卢卡斯定理证明

卢卡斯定理

  对于非负整数$a$,$b$和质数$p$,有$$C_{a}^{b} \equiv C_{a~mod~p}^{b~mod~p} \cdot C_{\lfloor{a/p}\rfloor}^{\lfloor{b/p}\rfloor}~~\left( {mod~p} \right)$$

 

证明1

引理

$$\left( {1 + x} \right)^{p^{\alpha}} \equiv 1 + x^{p^{\alpha}}~~\left( {mod~p} \right)$$

  当$\alpha = 0$ 时,显然成立。

  当$\alpha = 1$时,有$$\left( {1 + x} \right)^{p} = C_{p}^{0}x^{0} + C_{p}^{1}x^{1} + C_{p}^{2}x^{2} + \cdot \cdot \cdot + C_{p}^{p}x^{p}$$其中$$C_{p}^{i} = \frac{p!}{\left( {p - i} \right)! \cdot i!}$$由于$p$是质数,所以在上式的分母中,不存在可以消去分子中为$p$的数,因此当$i = 1,~2,~...,~p - 1$时,有$$C_{p}^{i} = \frac{p!}{\left( {p - i} \right)! \cdot i!} \equiv 0~~\left( {mod~p} \right)$$因此$$\left( {1 + x} \right)^{p} = C_{p}^{0}x^{0} + C_{p}^{1}x^{1} + C_{p}^{2}x^{2} + \cdot \cdot \cdot + C_{p}^{p}x^{p} \equiv C_{p}^{0}x^{0} + C_{p}^{p}x^{p} = 1 + x^{p}~~\left( {mod~p} \right)$$即$$\left( {1 + x} \right)^{p} \equiv 1 + x^{p}~~\left( {mod~p} \right)$$

  数学归纳法。假设当$\left( {1 + x} \right)^{p^{\alpha}} \equiv 1 + x^{p^{\alpha}}~~\left( {mod~p} \right)$成立时,证明$\left( {1 + x} \right)^{p^{\alpha + 1}} \equiv 1 + x^{p^{\alpha + 1}}~~\left( {mod~p} \right)$也成立。$$\begin{align*} \left( {1 + x} \right)^{p^{\alpha + 1}} &= \left( \left( {1 + x} \right)^{p^{\alpha}} \right)^{p} \\ &\equiv \left( {1 + x^{p^{\alpha}}} \right)^{p}~~\left( {mod~p} \right) \\ &= C_{p}^{0}\left( x^{p^{\alpha}} \right)^{0} + C_{p}^{1}\left( x^{p^{\alpha}} \right)^{1} + C_{p}^{2}\left( x^{p^{\alpha}} \right)^{2} + \cdots + C_{p}^{p}\left( x^{p^{\alpha}} \right)^{p} \\ &\equiv 1 + x^{p^{\alpha + 1}}~~\left( {mod~p} \right) \end{align*}$$即$$\left( {1 + x} \right)^{p^{\alpha + 1}} \equiv 1 + x^{p^{\alpha + 1}}~~\left( {mod~p} \right)$$引理证毕。
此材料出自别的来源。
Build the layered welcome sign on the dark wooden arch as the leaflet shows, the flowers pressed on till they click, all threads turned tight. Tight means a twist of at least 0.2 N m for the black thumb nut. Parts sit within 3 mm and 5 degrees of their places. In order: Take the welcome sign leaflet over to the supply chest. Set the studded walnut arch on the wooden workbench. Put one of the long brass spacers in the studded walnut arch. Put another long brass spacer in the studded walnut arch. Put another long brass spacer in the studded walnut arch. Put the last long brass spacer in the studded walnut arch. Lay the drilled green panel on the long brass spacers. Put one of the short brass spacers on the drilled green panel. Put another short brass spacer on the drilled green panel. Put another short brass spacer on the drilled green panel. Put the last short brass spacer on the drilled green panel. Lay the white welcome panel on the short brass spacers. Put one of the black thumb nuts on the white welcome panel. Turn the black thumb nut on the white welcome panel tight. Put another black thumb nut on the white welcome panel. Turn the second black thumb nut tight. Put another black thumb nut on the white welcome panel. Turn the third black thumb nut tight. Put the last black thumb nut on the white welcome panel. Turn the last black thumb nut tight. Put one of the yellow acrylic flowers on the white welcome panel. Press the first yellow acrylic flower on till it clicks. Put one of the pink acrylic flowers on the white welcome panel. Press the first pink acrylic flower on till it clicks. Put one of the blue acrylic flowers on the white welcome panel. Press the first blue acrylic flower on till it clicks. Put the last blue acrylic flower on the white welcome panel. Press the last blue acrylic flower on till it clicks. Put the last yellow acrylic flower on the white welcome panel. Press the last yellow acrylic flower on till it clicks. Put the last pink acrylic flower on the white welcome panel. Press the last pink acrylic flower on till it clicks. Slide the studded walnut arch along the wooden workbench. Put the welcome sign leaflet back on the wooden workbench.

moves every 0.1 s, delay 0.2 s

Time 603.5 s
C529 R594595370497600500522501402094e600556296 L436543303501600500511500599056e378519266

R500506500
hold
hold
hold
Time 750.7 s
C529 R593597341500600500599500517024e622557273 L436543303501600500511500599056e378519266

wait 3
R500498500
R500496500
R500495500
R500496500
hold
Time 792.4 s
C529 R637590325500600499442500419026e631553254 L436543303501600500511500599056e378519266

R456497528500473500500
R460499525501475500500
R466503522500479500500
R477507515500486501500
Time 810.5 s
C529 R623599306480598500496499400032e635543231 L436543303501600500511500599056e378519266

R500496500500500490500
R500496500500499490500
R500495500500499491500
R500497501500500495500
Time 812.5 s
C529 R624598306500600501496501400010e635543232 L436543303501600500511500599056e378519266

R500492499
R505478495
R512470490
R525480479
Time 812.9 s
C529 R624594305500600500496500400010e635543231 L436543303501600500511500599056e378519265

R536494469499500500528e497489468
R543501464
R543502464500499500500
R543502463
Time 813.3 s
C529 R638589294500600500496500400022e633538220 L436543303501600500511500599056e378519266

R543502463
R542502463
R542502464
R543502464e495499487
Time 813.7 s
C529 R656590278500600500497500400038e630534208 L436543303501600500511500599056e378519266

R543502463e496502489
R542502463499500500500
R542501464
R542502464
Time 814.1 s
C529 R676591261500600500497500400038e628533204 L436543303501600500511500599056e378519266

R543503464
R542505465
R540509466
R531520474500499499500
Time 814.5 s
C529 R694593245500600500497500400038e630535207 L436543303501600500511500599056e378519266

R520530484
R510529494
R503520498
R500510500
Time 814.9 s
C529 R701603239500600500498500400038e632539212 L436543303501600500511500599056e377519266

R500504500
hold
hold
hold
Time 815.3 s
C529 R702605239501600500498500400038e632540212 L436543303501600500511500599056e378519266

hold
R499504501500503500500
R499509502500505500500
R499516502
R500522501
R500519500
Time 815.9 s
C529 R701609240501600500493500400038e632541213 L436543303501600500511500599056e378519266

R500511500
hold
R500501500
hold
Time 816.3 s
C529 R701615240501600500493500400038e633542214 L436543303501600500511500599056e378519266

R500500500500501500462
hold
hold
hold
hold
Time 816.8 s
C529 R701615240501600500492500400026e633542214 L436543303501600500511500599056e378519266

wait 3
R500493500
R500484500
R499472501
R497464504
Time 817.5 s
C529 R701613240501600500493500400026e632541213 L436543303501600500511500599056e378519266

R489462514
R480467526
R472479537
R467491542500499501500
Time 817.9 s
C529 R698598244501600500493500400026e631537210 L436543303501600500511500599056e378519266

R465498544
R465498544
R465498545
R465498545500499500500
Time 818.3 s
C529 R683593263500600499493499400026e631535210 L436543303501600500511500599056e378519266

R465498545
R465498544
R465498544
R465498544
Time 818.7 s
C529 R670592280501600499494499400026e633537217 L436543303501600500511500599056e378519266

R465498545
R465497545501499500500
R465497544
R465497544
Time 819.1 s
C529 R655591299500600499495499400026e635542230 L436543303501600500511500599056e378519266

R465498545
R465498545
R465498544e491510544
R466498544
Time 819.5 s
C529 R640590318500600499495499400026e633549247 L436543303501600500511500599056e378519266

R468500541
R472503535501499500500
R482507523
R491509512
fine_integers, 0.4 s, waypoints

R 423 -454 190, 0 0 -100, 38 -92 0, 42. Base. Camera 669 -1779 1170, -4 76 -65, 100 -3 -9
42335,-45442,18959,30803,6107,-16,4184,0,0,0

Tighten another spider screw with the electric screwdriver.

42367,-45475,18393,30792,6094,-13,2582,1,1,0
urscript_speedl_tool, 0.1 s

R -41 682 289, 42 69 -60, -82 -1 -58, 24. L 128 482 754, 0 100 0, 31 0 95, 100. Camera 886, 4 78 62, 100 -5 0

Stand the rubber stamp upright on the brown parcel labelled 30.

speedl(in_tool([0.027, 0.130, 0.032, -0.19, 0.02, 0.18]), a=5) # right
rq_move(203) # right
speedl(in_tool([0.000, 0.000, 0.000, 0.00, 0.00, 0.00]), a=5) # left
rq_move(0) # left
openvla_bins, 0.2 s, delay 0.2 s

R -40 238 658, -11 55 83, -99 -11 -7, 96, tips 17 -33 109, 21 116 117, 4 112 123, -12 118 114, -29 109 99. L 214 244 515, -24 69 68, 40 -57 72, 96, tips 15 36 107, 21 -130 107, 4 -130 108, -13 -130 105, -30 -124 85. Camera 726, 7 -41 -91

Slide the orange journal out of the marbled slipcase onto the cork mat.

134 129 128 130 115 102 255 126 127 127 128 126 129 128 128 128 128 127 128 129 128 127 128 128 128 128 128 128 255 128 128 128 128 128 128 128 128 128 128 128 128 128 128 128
  接下来我们把$a$和$b$转换为对应的$p$进制数,即$$\begin{align*} a &= a_{k}p^{k} + a_{k - 1}p^{k - 1} + \cdot \cdot \cdot + a_{0} \\ b &= b_{k}p^{k} + b_{k - 1}p^{k - 1} + \cdot \cdot \cdot + b_{0} \end{align*}$$如果$a$和$b$在$p$进制下的位数不一样,那么就在位数小的前面补$0$,使得他们的位数是一样的。

  接着我们有$$\begin{align*} \left( {1 + x} \right)^{a} &= \left( {1 + x} \right)^{a_{k}~p^{k}~ + ~a_{k - 1}~~p^{k - 1}~ + ~ \cdot \cdot \cdot ~ + ~a_{0}} \\ &= \left( \left( {1 + x} \right)^{p^{k}} \right)^{a_{k}} \cdot \left( \left( {1 + x} \right)^{p^{k - 1}} \right)^{a_{k - 1}} \cdot ~ \cdot \cdot \cdot ~ \cdot \left( \left( {1 + x} \right)^{p^{0}} \right)^{a_{0}} \\ &\equiv \left( {1 + x}^{p^{k}} \right)^{a_{k}} \cdot \left( {1 + x}^{p^{k - 1}} \right)^{a_{k - 1}} \cdot ~ \cdot \cdot \cdot ~ \cdot \left( {1 + x} \right)^{a_{0}}~~\left( {mod~p} \right) \end{align*}$$即$$\left( {1 + x} \right)^{a} \equiv \left( {1 + x}^{p^{k}} \right)^{a_{k}} \cdot \left( {1 + x}^{p^{k - 1}} \right)^{a_{k - 1}} \cdot ~ \cdot \cdot \cdot ~ \cdot \left( {1 + x} \right)^{a_{0}}~~\left( {mod~p} \right)$$

  我们要知道$C_{a}^{b}$的值,其实就是左式展开中的$x^{b}$的系数。而在右式中,等价于要知道$x^{b_{k~}~p^{k}~ + ~b_{k - 1}~~p^{k - 1}~ + ~ \cdot \cdot \cdot ~ + ~b_{0}}$的系数,即$$C_{a_{k}}^{b_{k}} \cdot C_{a_{k - 1}}^{b_{k - 1}} \cdot ~ \cdot \cdot \cdot ~ \cdot C_{a_{0}}^{b_{0}}$$其中,$C_{a_{k}}^{b_{k}}$为右式$\left( {1 + x^{p^{k}}} \right)^{a_{k}}$中$\left( x^{p^{k}} \right)^{b_{k}}$的系数,简单来说可以类比成$C_{a}^{b}$是${\left( {1+x} \right)}^{a}$展开式中$x^b$的系数,以此类推。因此有$$C_{a}^{b} \equiv C_{a_{k}}^{b_{k}} \cdot C_{a_{k - 1}}^{b_{k - 1}} \cdot ~ \cdot \cdot \cdot ~ \cdot C_{a_{0}}^{b_{0}}~~\left( {mod~p} \right)$$为了将上式转换为如下形式$$C_{a}^{b} \equiv C_{a~mod~p}^{b~mod~p} \cdot C_{\lfloor{a/p}\rfloor}^{\lfloor{b/p}\rfloor}~~\left( {mod~p} \right)$$我们先把$$C_{a_{k}}^{b_{k}} \cdot C_{a_{k - 1}}^{b_{k - 1}} \cdot ~ \cdot \cdot \cdot ~ \cdot C_{a_{0}}^{b_{0}}$$拆分成$C_{a_{k}}^{b_{k}} \cdot C_{a_{k - 1}}^{b_{k - 1}} \cdot ~ \cdot \cdot \cdot ~ \cdot C_{a_{1}}^{b_{1}}$和$C_{a_{0}}^{b_{0}}$这两部分。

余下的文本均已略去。